The debtor could not exempt property of the estate which he owned as a tenant in the entirety with his non-filing spouse with respect to a debt he owed to the IRS where section 522(b)(3)(B) exempts such property only to the extent it would be exempt under nonbankruptcy law and the Tax Code permits the IRS to collect against the property. Morgan v. Bruton (In re Morgan), No. 21-891 (N.D. N.C. Aug. 12, 2022).
At the time the debtor filed for chapter 7 bankruptcy, he owed $18,000 to the IRS. He and his non-filing wife owned a fully-encumbered home valued at $313,500 as tenants by the entirety. The debtor’s spouse was jointly liable for the home loan but not the IRS loan.
In his bankruptcy, the debtor claimed an exemption in the home under section 522(b)(3)(B) which exempts “any interest in property in which the debtor had, immediately before the commencement of the case, an interest as a tenant by the entirety or joint tenant to the extent that such interest as a tenant by the entirety or joint tenant is exempt from process under applicable nonbankruptcy law.” The trustee objected to the exemption and the bankruptcy court disallowed it as to the tax debt. The debtor appealed.
On appeal the district court observed that North Carolina law prohibits creditors of one debtor from collecting against property the debtor co-owns with a non-debtor. However, section 6321 of the Tax Code provides that failure to pay federal taxes creates “a lien in favor of the United States upon all property and rights to property, whether real or personal, belonging to such person,” and, in United States v. Craft, 535 U.S. 274, 283 (2002), the Supreme Court held that the lien attaches to entireties property even if only one owner is liable on the debt. Under this framework, the district court found that IRS could have attached the property even though it was jointly owned and only the debtor was liable for the tax debt.
The debtor pointed out that the creation of a lien under section 6321 is conditioned upon the IRS making a demand of the taxpayer to pay the delinquent taxes, and the IRS had made no such demand. The court found the failure to create a lien under the statute was irrelevant to the issue of the exemption under section 522(b)(3)(B) as the debt existed with or without the lien and, upon the proper demand, the property would have been subject to collection from the IRS under the Tax Code.
The debtor next argued that even if the property was subject to the IRS tax liability, the bankruptcy trustee did not have the authority to “assume the collection powers of the IRS.” The debtor maintained that under section 544(a) the trustee may stand in the shoes of a hypothetical judicial lien creditor but not the shoes of a statutory lien creditor like the IRS.
The debtor pointed to Schlossberg v.

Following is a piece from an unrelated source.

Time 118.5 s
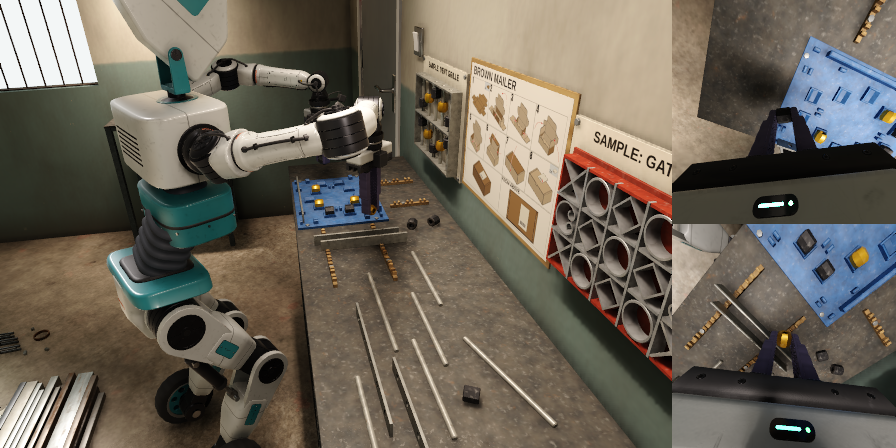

Barney, 380 F.3d 174 (2004), and In re Knapp, 285 B.R. 176 (Bankr. M.D.N.C. 2002), where the trustee had attempted to expand his strong-arm powers under section 544 by including the IRS among the hypothetical creditors whose shoes the trustee could inhabit. The courts in those cases rejected the trustee’s argument, finding that where the IRS was not an actual creditor, allowing the trustee to use the expanded sovereign power of the IRS to circumvent the exemption for entireties property would “eviscerate” that exemption.
The court here found that the trustee’s strong-arm power under section 544(a) had no bearing on the issue of whether property of the estate is exempt. “Nothing in Section 544(a) exempts otherwise nonexempt property from the bankruptcy estate or limits the power of the trustee to ‘collect and reduce to money’ the nonexempt property of the estate to pay actual creditors.” In this case, unlike those cases relied on by the debtor where the trustee sought to expand his strong-arm powers, the IRS was an actual creditor.
The court found the property was not exempt under section 522(b)(3)(B) as to the tax liability and affirmed.